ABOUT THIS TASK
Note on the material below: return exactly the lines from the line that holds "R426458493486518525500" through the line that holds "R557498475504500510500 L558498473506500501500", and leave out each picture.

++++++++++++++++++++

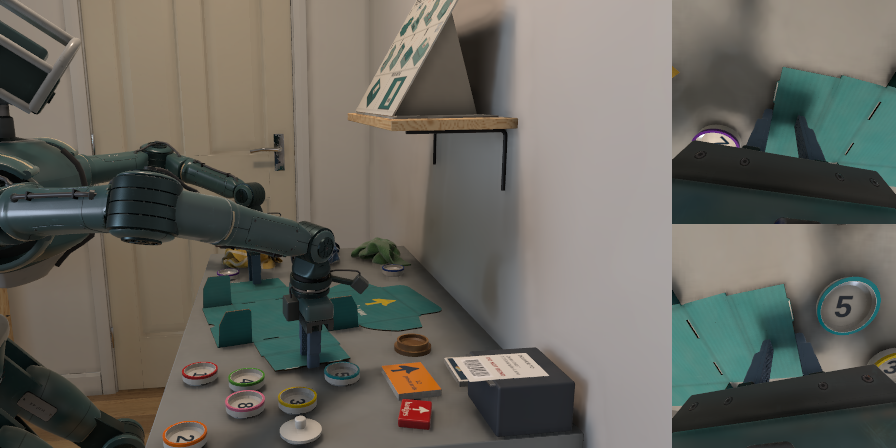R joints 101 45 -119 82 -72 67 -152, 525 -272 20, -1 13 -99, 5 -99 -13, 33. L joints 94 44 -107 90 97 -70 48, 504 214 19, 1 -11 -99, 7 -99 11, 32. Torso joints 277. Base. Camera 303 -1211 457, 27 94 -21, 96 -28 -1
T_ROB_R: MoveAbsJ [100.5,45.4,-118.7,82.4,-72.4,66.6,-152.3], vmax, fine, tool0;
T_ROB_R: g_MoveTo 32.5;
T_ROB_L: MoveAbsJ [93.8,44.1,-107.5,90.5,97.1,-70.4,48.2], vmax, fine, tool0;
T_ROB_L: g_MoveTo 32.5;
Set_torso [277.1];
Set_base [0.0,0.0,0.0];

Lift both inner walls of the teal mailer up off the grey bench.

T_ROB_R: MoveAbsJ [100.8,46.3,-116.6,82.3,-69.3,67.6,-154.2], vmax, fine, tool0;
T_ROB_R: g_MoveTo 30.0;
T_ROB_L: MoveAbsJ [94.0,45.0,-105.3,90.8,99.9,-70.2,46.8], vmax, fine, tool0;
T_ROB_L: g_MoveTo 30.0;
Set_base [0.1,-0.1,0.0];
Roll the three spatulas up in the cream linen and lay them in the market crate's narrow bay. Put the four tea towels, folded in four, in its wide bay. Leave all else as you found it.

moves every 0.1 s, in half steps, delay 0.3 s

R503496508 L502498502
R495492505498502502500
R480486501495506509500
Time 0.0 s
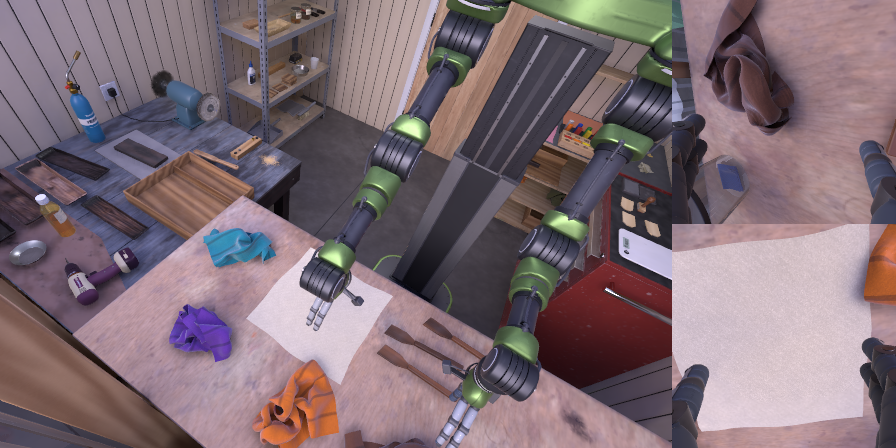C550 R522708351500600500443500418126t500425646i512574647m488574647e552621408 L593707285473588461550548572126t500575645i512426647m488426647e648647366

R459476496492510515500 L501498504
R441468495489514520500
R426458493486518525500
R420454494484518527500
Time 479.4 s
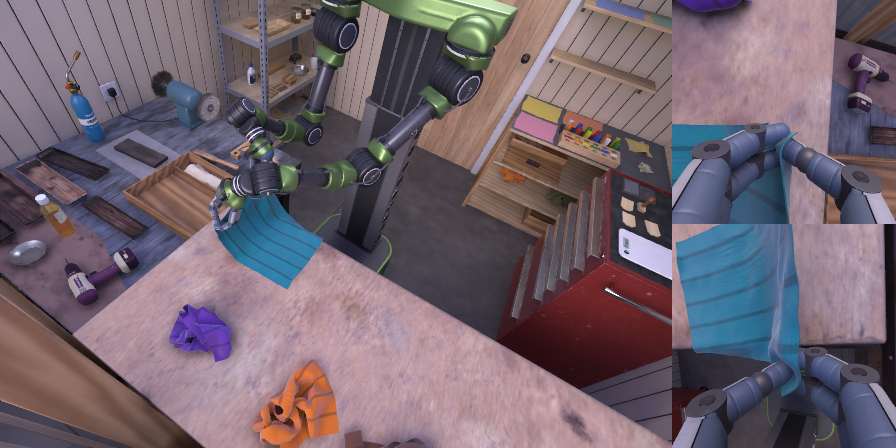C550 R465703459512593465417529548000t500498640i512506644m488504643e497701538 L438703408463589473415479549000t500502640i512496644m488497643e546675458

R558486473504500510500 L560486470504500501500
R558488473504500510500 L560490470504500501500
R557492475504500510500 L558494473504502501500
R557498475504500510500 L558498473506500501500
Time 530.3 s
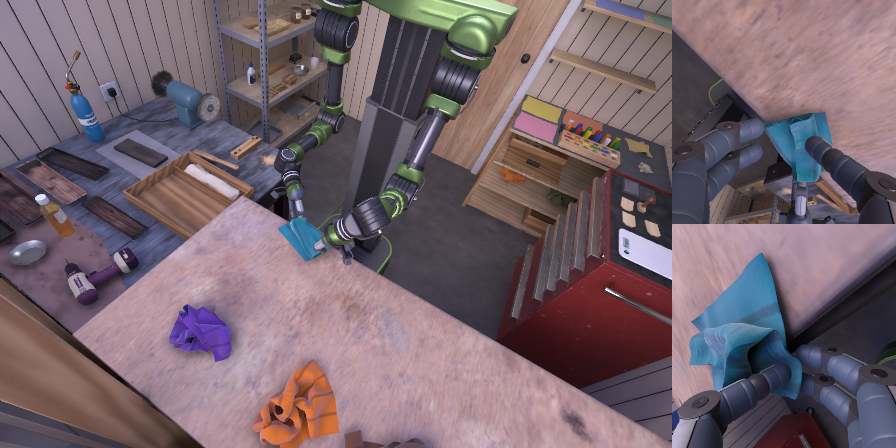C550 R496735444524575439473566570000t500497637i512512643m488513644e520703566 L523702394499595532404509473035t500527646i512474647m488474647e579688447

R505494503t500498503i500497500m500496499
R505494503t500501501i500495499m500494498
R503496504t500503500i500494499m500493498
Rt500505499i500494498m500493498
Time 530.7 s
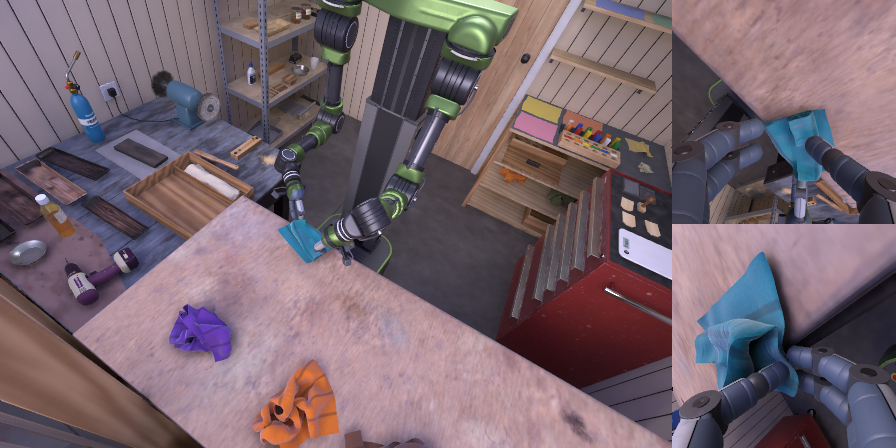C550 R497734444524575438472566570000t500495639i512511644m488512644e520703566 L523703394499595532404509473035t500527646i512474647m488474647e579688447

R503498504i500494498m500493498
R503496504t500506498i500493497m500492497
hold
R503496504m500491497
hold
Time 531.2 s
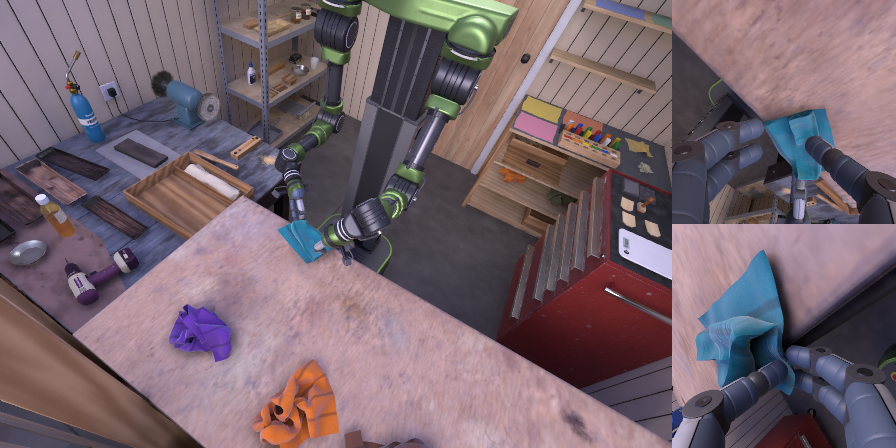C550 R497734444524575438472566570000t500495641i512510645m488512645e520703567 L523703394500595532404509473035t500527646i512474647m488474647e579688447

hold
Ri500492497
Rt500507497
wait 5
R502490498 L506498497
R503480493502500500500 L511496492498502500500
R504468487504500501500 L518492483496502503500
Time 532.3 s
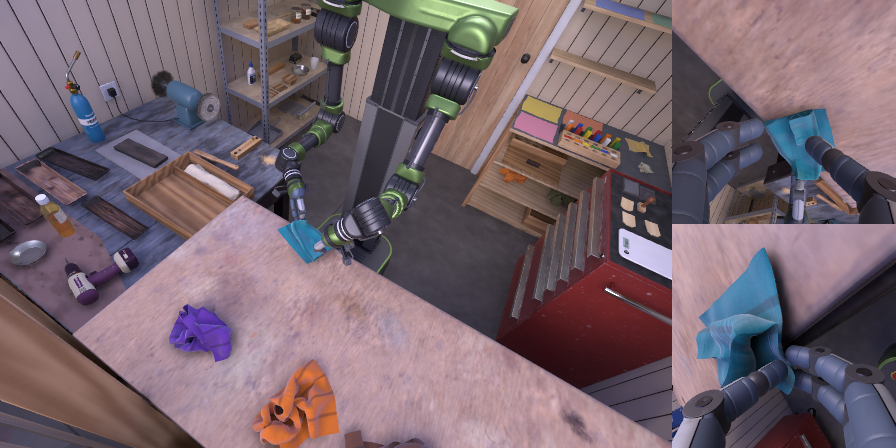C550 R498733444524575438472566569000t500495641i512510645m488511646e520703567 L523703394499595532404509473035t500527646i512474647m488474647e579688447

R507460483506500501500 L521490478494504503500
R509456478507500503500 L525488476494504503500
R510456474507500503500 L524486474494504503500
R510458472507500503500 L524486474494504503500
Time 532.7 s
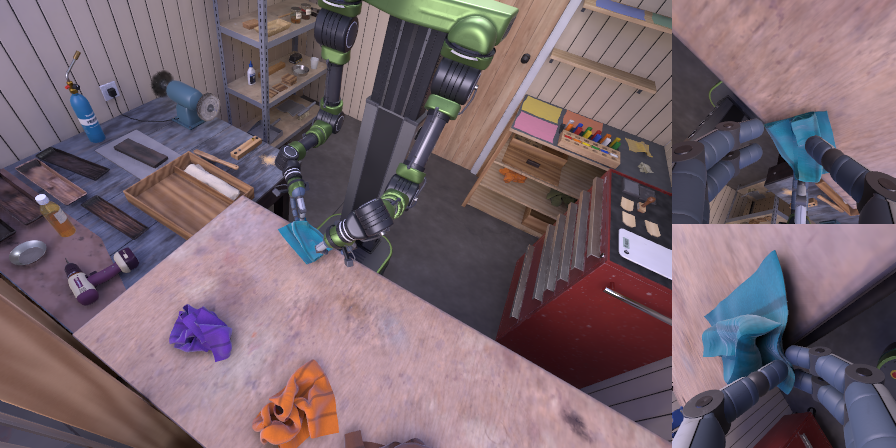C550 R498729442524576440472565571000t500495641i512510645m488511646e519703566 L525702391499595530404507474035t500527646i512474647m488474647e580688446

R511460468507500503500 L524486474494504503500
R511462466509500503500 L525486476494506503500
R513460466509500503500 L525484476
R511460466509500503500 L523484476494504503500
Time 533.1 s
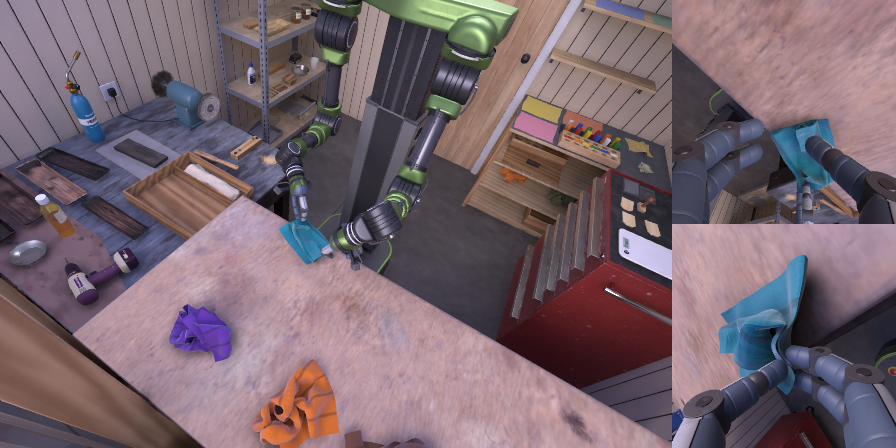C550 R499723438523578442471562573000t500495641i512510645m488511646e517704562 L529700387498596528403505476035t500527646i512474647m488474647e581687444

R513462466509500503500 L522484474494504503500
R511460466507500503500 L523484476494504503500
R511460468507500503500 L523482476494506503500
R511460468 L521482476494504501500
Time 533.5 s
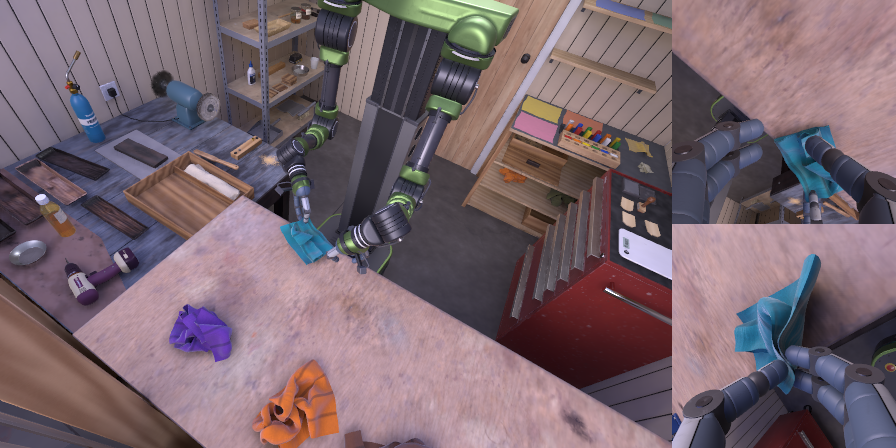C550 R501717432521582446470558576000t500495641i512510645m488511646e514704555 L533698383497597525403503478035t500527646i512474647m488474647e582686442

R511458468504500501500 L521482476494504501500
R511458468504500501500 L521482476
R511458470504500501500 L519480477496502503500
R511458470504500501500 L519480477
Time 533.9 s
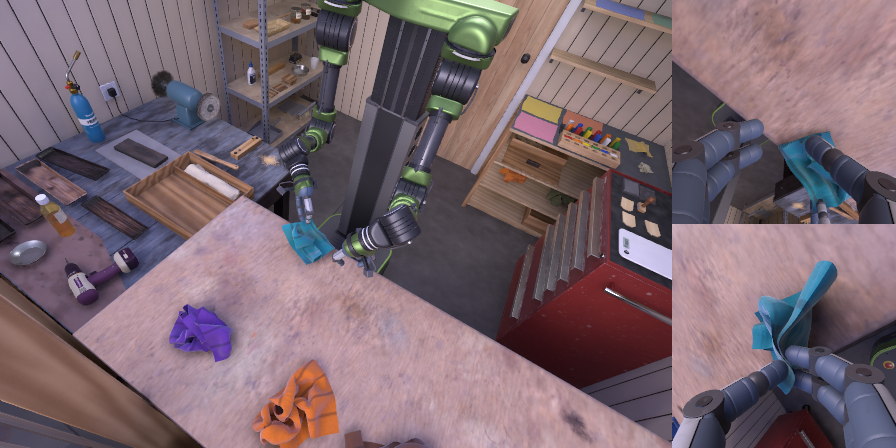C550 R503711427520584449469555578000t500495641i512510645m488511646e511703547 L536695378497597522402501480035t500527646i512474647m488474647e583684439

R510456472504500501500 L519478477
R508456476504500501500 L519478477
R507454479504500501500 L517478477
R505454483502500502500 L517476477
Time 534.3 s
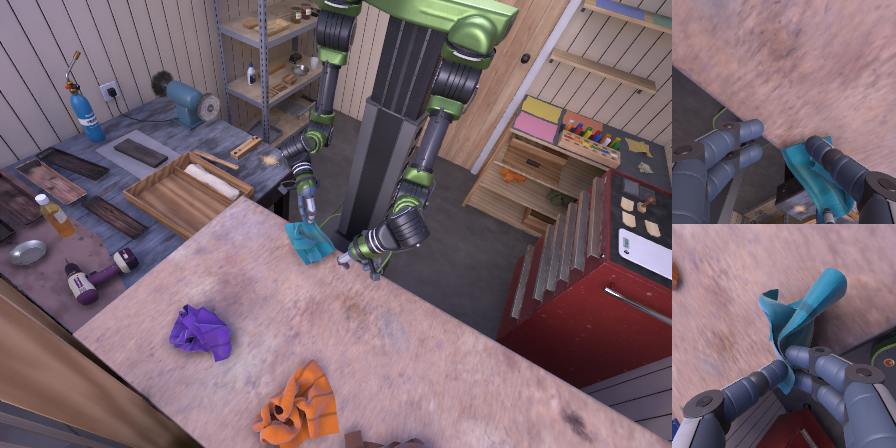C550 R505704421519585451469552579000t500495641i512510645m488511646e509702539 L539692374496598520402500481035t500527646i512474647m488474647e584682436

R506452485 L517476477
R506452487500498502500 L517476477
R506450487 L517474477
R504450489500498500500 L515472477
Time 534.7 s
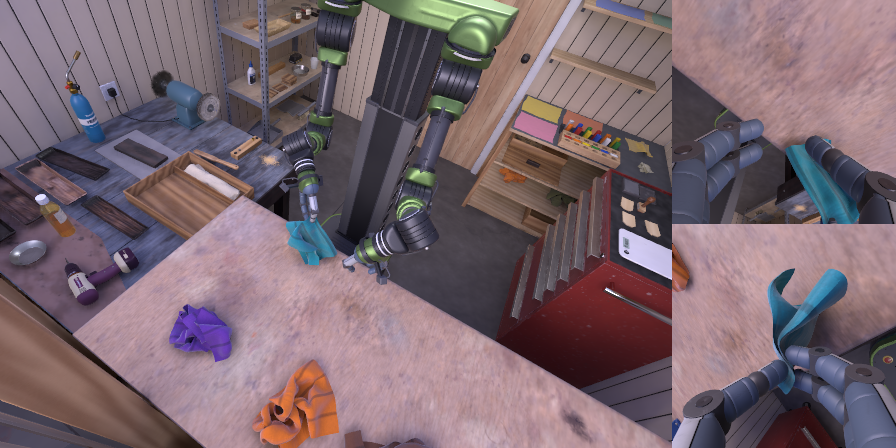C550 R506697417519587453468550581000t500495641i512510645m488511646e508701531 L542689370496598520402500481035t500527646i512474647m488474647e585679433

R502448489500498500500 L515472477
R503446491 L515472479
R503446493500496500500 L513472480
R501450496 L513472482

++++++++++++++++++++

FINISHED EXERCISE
R426458493486518525500
R420454494484518527500
Time 479.4 s
C550 R465703459512593465417529548000t500498640i512506644m488504643e497701538 L438703408463589473415479549000t500502640i512496644m488497643e546675458

R558486473504500510500 L560486470504500501500
R558488473504500510500 L560490470504500501500
R557492475504500510500 L558494473504502501500
R557498475504500510500 L558498473506500501500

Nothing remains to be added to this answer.